Learning to Ignore Your Present Results

When I started building businesses, I took great comfort in that statistic that 9 out of 10 businesses fail within the first year. For me, it seemed like I was only 10 tries away from a winner, and building a lasting contribution to society. Five years later, I now realize it’s absurd to assume doing something important would only require 10 tries. Depending on the level of difficulty, a number like 1,000 to 10,000 is probably more accurate.

Like Thomas J. Watson of IBM said: “If you want to succeed, double your failure rate.”

One thing I consistently see people getting hung up on is their expectation of results. I can relate, because I’ve only become aware of it very recently.

Top performers become indifferent to results.

Consider: If you wanted to become a world class writer, how much time would you give yourself to develop the skill, starting from zero?

A top performer’s answer should be as long as it takes. However, most people get caught up in looking for results, and run from one project to the next, never really following though to completion on any one thing. And we’re all guilty of this.

But I Need Results Now!

I’d argue that this is the core reason people get stuck in running the Red Queen’s Race. We get caught up in focusing on our immediate needs, and never take a longer term approach.

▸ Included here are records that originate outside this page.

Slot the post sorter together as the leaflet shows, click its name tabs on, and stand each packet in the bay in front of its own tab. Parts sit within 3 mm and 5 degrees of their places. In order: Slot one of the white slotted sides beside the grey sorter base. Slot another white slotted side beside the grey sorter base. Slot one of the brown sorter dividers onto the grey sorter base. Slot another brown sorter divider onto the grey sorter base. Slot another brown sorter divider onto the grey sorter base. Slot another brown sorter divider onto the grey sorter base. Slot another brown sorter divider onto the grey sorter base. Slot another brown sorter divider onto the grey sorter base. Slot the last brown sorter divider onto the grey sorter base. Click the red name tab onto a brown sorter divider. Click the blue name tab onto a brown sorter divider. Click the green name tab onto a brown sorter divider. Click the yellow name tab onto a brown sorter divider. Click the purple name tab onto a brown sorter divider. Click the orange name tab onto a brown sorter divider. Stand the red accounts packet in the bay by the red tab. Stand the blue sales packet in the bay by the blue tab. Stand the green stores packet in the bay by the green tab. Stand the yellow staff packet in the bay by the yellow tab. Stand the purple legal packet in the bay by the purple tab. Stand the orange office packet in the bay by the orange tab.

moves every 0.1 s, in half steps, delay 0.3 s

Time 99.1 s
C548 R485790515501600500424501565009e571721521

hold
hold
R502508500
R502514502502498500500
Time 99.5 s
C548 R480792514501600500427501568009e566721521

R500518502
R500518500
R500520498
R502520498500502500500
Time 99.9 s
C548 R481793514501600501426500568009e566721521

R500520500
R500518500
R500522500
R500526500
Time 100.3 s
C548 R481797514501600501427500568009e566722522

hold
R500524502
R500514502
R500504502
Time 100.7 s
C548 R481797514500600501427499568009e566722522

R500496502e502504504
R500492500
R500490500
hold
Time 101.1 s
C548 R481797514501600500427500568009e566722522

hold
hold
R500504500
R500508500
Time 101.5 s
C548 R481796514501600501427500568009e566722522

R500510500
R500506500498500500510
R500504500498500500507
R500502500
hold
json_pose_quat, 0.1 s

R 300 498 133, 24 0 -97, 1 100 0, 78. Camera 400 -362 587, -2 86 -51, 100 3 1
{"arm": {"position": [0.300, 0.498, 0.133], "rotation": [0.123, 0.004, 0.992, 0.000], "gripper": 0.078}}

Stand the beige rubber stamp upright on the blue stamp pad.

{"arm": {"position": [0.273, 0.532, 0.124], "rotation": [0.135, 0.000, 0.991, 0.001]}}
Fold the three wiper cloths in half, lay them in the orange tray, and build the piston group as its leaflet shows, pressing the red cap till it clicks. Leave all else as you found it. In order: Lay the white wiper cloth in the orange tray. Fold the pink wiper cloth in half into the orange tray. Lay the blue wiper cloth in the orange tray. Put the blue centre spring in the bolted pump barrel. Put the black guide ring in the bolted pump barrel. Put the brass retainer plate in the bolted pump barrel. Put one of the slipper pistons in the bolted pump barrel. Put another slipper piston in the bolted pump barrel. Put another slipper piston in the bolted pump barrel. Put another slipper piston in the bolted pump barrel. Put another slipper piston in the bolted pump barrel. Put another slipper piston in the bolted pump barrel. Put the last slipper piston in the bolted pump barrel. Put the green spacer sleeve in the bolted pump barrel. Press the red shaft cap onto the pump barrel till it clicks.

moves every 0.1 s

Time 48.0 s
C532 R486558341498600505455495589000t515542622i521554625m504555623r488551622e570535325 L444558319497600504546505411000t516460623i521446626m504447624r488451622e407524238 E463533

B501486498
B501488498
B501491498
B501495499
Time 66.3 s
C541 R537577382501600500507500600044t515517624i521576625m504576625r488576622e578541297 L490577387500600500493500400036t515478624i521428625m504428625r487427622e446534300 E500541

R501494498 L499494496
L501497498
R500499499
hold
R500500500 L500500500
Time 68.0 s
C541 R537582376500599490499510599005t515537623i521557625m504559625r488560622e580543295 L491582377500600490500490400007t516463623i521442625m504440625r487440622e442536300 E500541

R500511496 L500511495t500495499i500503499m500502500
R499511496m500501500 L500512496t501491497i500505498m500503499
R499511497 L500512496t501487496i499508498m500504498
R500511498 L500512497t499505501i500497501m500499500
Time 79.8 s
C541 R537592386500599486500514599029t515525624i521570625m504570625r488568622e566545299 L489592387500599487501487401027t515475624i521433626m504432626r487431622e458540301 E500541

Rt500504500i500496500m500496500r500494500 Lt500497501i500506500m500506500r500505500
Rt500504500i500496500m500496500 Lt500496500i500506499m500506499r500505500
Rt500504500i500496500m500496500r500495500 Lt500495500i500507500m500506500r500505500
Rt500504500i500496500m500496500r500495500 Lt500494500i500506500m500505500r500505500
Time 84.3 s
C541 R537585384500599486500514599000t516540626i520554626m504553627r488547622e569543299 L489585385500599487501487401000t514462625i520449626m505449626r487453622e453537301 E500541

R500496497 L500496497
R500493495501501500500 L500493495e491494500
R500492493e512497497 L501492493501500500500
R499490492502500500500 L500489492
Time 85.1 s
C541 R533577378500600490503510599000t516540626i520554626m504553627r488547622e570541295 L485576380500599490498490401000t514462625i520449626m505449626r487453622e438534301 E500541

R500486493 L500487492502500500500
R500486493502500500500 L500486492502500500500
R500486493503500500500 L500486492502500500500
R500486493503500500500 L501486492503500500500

So how do we pick, and how do we stay focused? I’m already old, I don’t have the time to invest 10 years in developing skills to be at the top of my chosen field. I need results now!

This short sightedness is really one of the greatest reasons I’ve seen for the destruction of wealth.

Consider the housing prices in 2006. We all knew that houses would be unaffordable for just about anyone. And yet everyone wanted to refinance and get access to all that hypothetical equity now.

Taking the long term picture and minimizing our financial footprint are boring exercises. They don’t change anything radically, and yet they are precisely what builds the wealth we all dream of having.

But we still see bubbles within the marketplace, and we still have kids taking out massive loans for schools that don’t guarantee a real income. We’ll continually be hustled and dragged down from every which way if we don’t become conservers, and manage to limit our real needs.